Hoteldirektor, Konsul, Oldtimer-Fan und Salzburg-Kenner. Johannes Walderdorff wurde als Direktor des Hotels Goldener Hirsch selbst zum Prominenten. Auch im Ruhestand ist sein Terminkalender gut gefüllt. Wichtig ist ihm: Im Alter darf es keine Langeweile geben.

ECHO: Was hat sich an Ihrem Tagesrhythmus geändert?
Walderdorff: Ich stehe an sich früher auf, kümmere mich um meinen Hund und gehe früh morgens spazieren. Danach bereite ich unser Frühstück zu, für das ich mir viel Zeit nehme. Früher habe ich ja immer im Hotel gefrühstückt. Wichtig ist mir Regelmäßigkeit im Tagesablauf. Nach wie vor bin ich aber viel beschäftigt, zuweilen auch mit viel Unnötigem, wie meine Frau meint. Man darf sich im Alter auf keinen Fall langweilen, das ist wichtig. Abends gehe ich dafür früher schlafen.

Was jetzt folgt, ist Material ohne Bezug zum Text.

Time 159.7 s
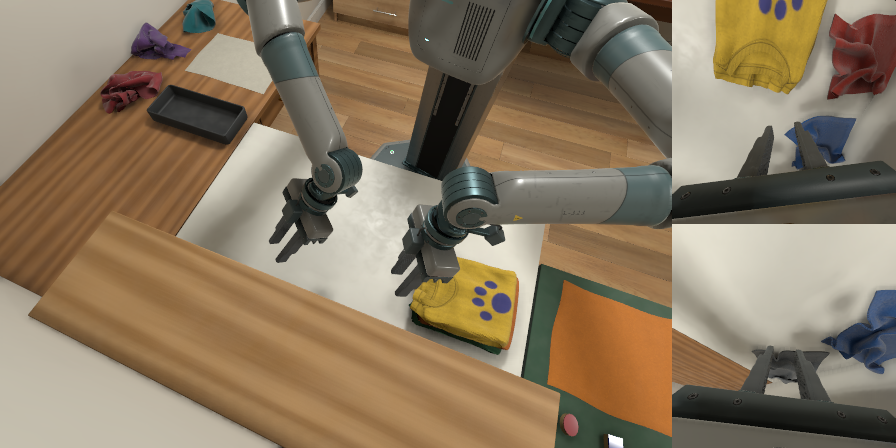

ECHO: Geht Ihnen die Rolle als großer Festspielgastgeber ab?
Walderdorff: Überhaupt nicht.
ECHO: Was unterscheidet das Festspielpublikum heute zum Beispiel von jenem vor 30 Jahren?

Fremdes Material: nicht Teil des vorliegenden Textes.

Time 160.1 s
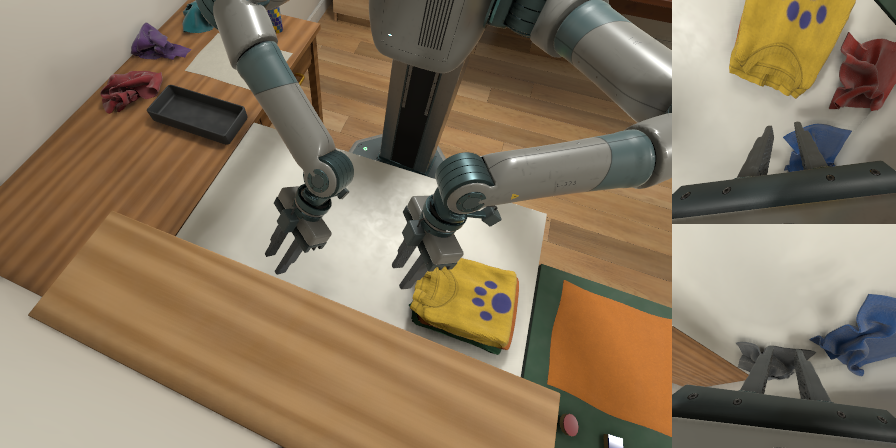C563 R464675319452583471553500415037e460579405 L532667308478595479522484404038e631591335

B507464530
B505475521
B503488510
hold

Walderdorff: Es ist sowieso die ganze Zeit anders geworden, wie auch die Festspiele selbst anders geworden sind. Im Laufe von 50 Jahren ändert sich eben das eine oder andere. Ich glaube aber nicht, dass sich das Festspielpublikum im Wesentlichen von dem damaligen unterscheidet, weil nach wie vor eine gewisse Lust am Sich-Zeigen, am Dabeisein und zu einer bestimm­ten Elite zu gehören, vorhanden ist. Das ist bei den Jungen genauso wie bei den Alten. Hinsichtlich des musikalischen und künstlerischen Verständnisses wird sich auch nicht sehr viel geändert haben. Es gibt nach wie vor sehr viele Besucher, die keine Ahnung haben und trotzdem gerne hingehen und auch gerne darüber reden. Und nach wie vor gibt es welche, die wirklich eine Ahnung haben, vieles erlebt haben, und trotzdem immer noch gerne hingehen, weil die Aufführungen zweifellos eine gewisse Qualität haben.

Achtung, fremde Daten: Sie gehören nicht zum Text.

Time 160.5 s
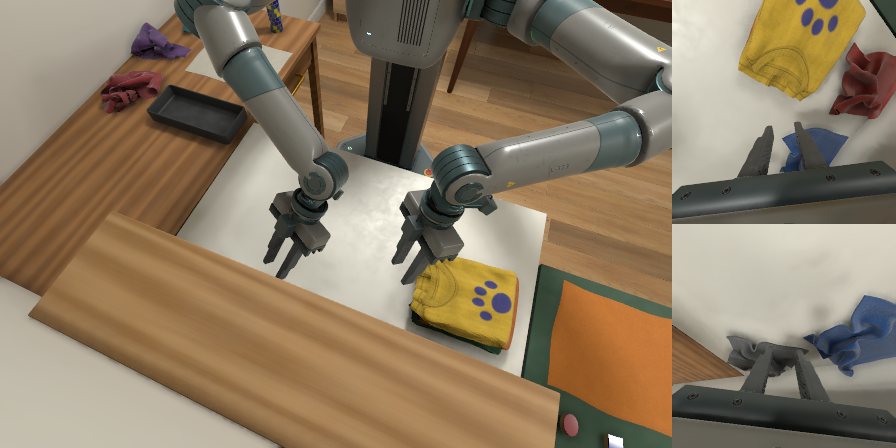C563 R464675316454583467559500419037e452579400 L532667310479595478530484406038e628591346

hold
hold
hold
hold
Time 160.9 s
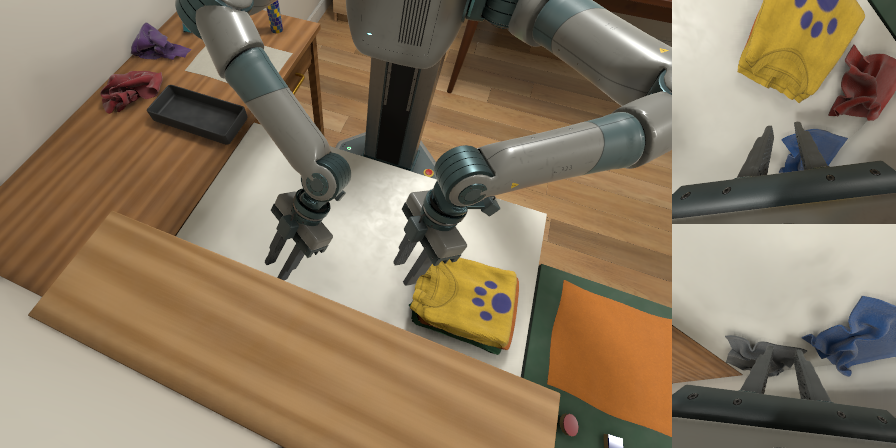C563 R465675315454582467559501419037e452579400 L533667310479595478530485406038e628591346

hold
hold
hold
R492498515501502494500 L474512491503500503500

ECHO: Besuchen Sie selbst Festspiel­aufführungen?
Walderdorff: Wenn ich eingeladen werde.
ECHO: Wie verbringen Sie den Sommer?
Walderdorff: Viel Wiese mähend und natürlich auch Festspiele und Freunde besuchend. Dazu laden wir in unser Haus am Gaisberg ein, wo wir immer wieder für Freunde und Künstler Essen geben. Das hat schon eine Tradition.
ECHO: Ihr größter Erfolg?
Walderdorff: Ich bin sehr verwöhnt, denn ich hab’ viele Erfolge gehabt. In Erinne­rung geblieben ist dabei sicher der Besuch von Queen Elizabeth und ihrem Mann Prinz Philip, als wir sie in Schloss Klessheim betreuen durften.
ECHO: Was ist Ihnen peinlich?
Walderdorff: Peinlich ist mir eigentlich nichts, weil ich dafür nicht spießig genug bin. Aber ärgern tut mich vieles. Zum Beispiel schlecht gesprochenes und geschriebenes Deutsch oder schlecht übersetztes Englisch. Wenn es zum Beispiel heißt „ die sozialen Netzwerke“. Ein soziales Netzwerk ist für mich die Caritas, weil „social network“ sich nicht als soziales Netzwerk übersetzen lässt.
ECHO: Sie gelten als großer Oldtimer-Fan, erzählen Sie uns davon!
Walderdorff: Ich bin früher Oldtimer-Besitzer gewesen, habe diese aber im letzten Jahr verkauft. Ich bin aber noch Präsident des Packard-Clubs, eine alte amerikanische Marke, die von vielen berühmten Filmschauspielern vor dem Krieg gefahren wurde. Dann ist mir die österreichische Marke Steyr sehr wichtig. Das waren fabelhafte und wunderschöne Autos. Jetzt gerade bin ich Mitorganisator im Team des Steyr-Registers, das alle noch fahrfähigen Steyr-Autos registriert. Dazu laden wir die Besitzer im Juni zu einem Treffen nach Schlögen in Oberösterreich ein. Ich bin auch Konsulent bei Autoversteigerungen für das Dorotheum. Das macht mir großen Spaß.
ECHO: Ihre Ziele?
Walderdorff: Überleben.

Zur Person:
Diplom-Volkswirt Johannes Graf Walderdorf wurde am 28. März 1936 in Salzburg geboren.
Er studierte Volkswirtschaft an der Universität Innsbruck und stieg danach in den elterlichen Betrieb Hotel Goldener Hirsch ein. Das Hotel wurde nach dem Tod seines Vaters 1969 verkauft. Johannes Walderdorff führte und entwickelte Salzburgs berühmteste Herberge bis zum Jahr 2003 weiter und trat danach in den Ruhestand. Nach wie vor bekleidet er das Amt des Honorarkonsuls von Malta in Österreich.